Understanding Different Buy and Sell Orders When Managing Stocks
Everyone knows you can buy and sell shares of stock on the stock market. Some investors, however, don’t realize the nuances of the different buy and sell orders — market orders, time orders, limit orders, stop-loss orders, and so on. By understanding these different types of orders and using them correctly, you can maximize your dividend profits and minimize your potential losses. This knowledge is especially helpful if you’re working with a discount broker, who doesn’t provide the same guidance as a full-service broker.
The market order is the simplest, most straightforward way to buy or sell stock. You place an order to buy or sell shares, and it gets filled as quickly as possible at the best possible price. Market orders carry no time or price limitations. Stocks with high trading volume process the trade immediately. Stocks with a low trading volume may take longer to trade and experience a wide bid-ask spread — the difference between the seller’s asking price and the buyer’s bid amount.
Limit orders are the flip side of market orders. With a market order, you want the trade to go through immediately and aren’t price sensitive. With a limit order, you want a specific price for a purchase or sale regardless of how long getting that price takes. You’re willing to wait to get what you want — just remember that you may wait forever if the stock never reaches your limit. Limit orders also allow you to trade without having to pay close attention to the market.
You can also use a limit order on the sell side. If you bought shares at $20 and the stock is moving higher, you can put a limit order in to sell the shares at $25.
Limit orders (among other kinds of trades) often don’t go through on the day you place them, so you need to place a time order with a limit order.
Two kinds of time orders determine how long an order (such as a limit order — see the preceding section) remains in effect:
Day orders: Day orders expire at the end of the trading day on which you place them. If the stock you want is at $42 and you place a day order to buy shares at $40, the order expires unfilled if the stock doesn’t fall to $40 during the trading session.
Good-till-canceled: Just like it sounds, the good-till-canceled order stays in effect until one of two things happen: Either the stock hits the price you want and the trade goes through, or you call your broker and actively cancel the order (although note that some brokers put a 30 or 60 day limit on good-till-canceled orders).

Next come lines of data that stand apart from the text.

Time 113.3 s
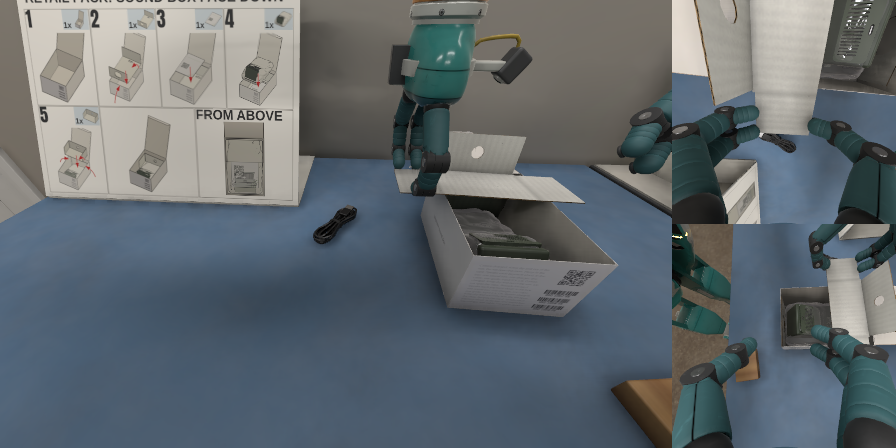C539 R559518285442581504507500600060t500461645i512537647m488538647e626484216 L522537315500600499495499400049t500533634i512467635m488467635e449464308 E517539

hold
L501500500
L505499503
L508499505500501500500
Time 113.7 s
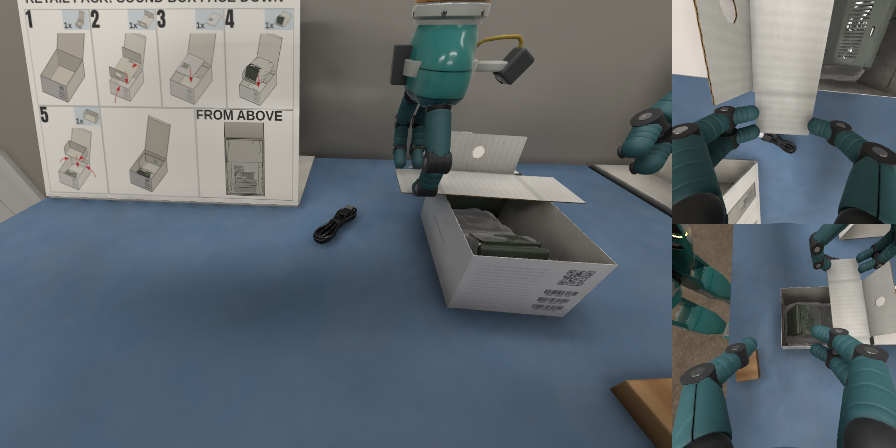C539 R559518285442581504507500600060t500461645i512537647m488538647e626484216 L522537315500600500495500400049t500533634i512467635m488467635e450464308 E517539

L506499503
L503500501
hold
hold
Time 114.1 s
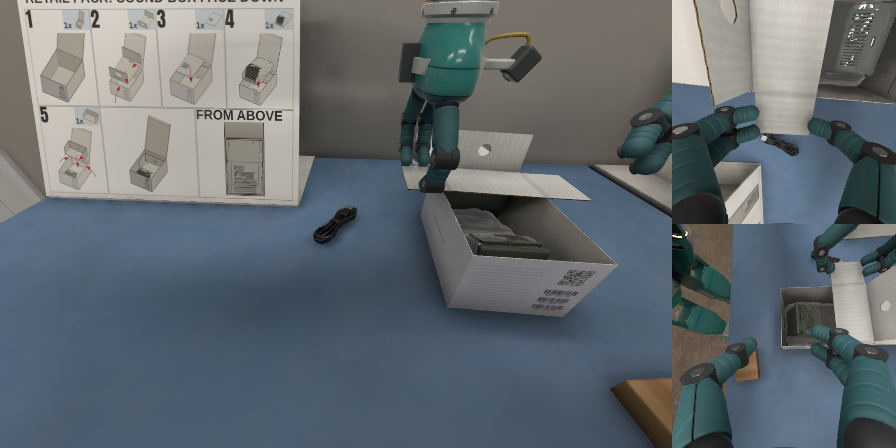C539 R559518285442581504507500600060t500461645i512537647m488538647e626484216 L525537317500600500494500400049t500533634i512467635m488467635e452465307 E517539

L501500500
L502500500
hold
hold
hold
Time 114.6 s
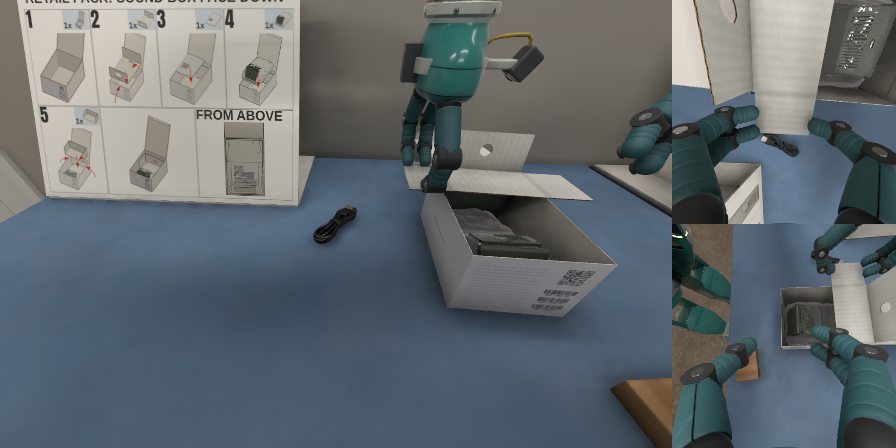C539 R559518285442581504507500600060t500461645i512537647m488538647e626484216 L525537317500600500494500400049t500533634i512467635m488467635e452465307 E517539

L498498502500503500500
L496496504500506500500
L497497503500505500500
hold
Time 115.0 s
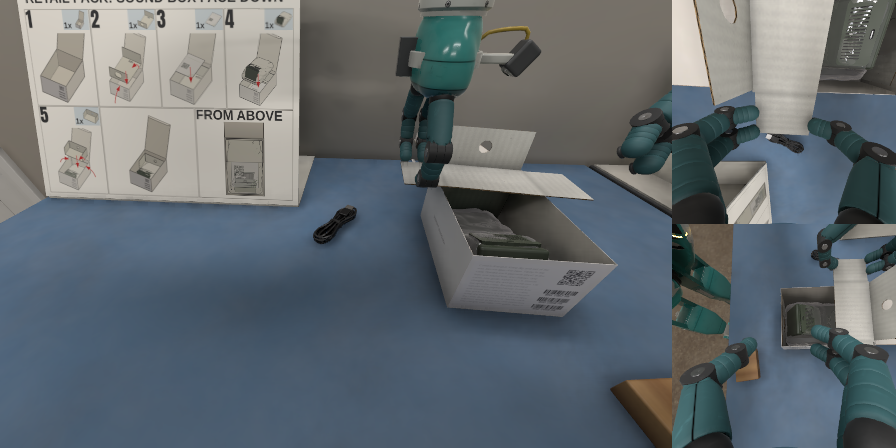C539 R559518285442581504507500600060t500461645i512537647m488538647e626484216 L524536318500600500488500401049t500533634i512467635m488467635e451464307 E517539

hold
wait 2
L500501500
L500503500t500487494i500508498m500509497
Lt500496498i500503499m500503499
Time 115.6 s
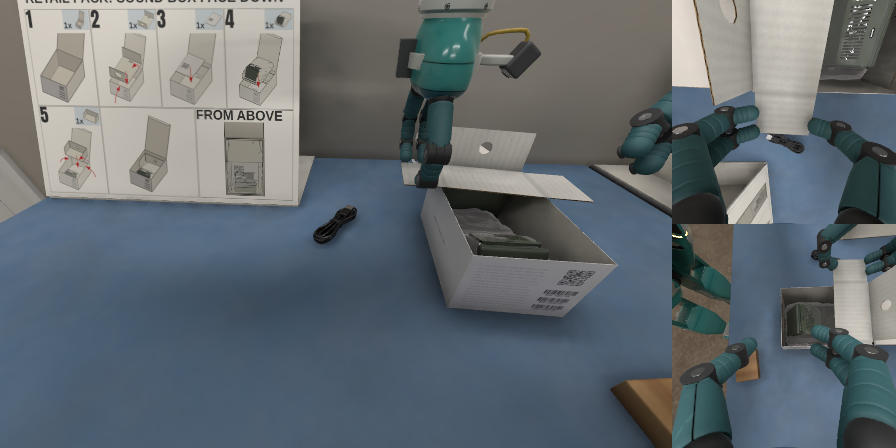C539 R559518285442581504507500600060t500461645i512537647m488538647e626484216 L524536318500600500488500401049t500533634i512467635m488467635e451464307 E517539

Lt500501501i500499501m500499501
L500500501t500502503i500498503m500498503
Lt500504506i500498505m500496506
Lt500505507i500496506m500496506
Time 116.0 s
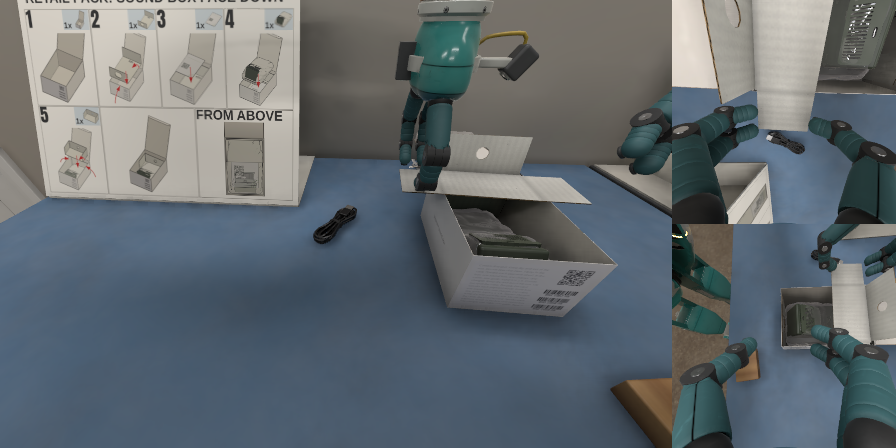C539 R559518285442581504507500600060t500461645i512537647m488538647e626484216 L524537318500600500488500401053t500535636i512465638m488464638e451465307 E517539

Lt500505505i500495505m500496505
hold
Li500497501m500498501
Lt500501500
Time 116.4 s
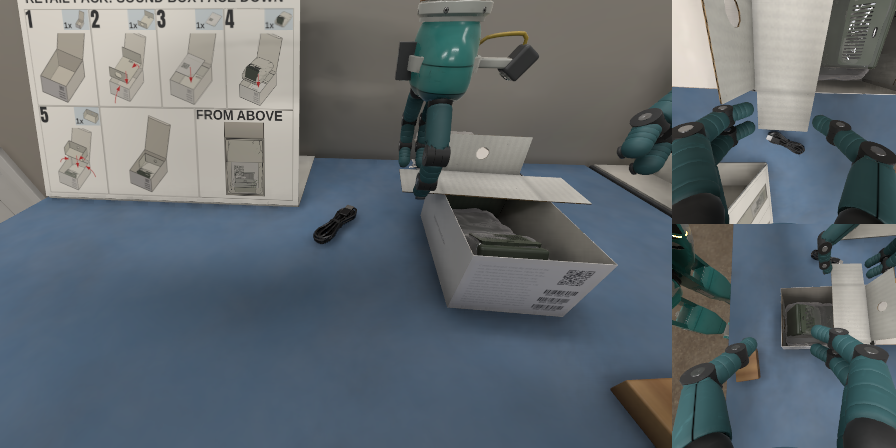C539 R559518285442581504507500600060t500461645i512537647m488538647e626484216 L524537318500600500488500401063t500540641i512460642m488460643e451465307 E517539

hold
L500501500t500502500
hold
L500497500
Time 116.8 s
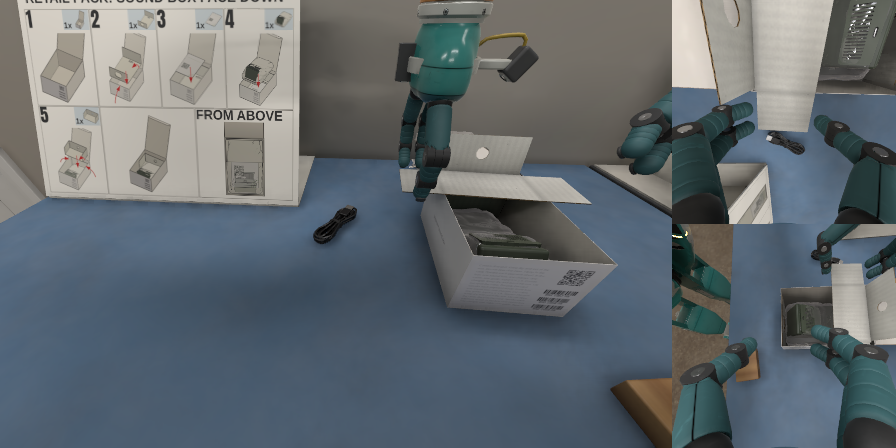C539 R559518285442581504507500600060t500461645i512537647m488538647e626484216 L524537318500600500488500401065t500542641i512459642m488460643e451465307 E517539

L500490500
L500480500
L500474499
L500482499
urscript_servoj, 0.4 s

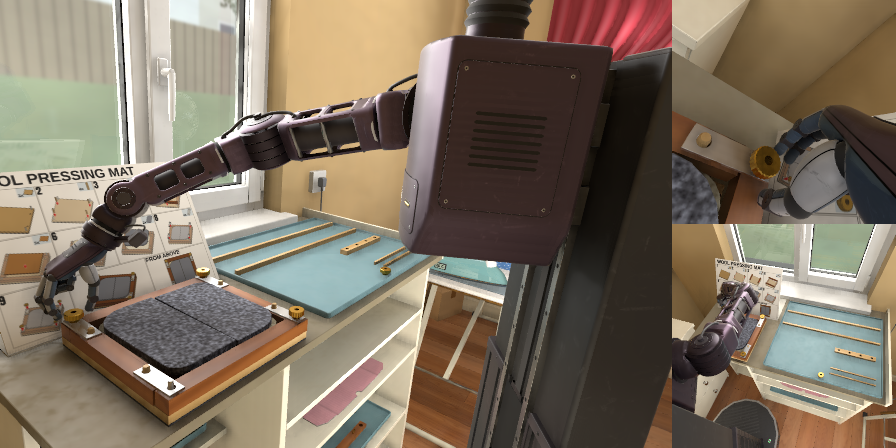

Stop-loss orders work similarly to limit orders but with a different strategy. With a limit order, you know how much profit you want to earn, so you place a limit to sell your shares at the specific price that locks in that profit. With the stop-loss order, your stock is rising and you want to let it ride to see how far the stock goes while protecting the capital gains already in the share price if the shares fall.
Trailing stop orders
Trailing stops are a technique that uses the stop-loss orders from the preceding section to preserve your dividend stock’s profits. Trailing stops are stop-loss orders that trail the movement of the stock’s price. As the stock moves higher, you keep moving the stop-loss order higher to protect more profits.
Brokers rarely institute trailing stops, so you can’t just set it and forget it. You have to actively manage your trailing stops.
Wall Street calls buyers long on stocks. You expect your stock to move higher, and you have unlimited profit potential. However, you can also profit from a falling market or declines in individual stocks. Selling a stock first with the expectation of buying it back later at a lower price is known as selling short or shorting a stock. This strategy is one of the main ways to make money in a bear market. Instead of buying low and selling high, you first sell high with the hope of later buying low.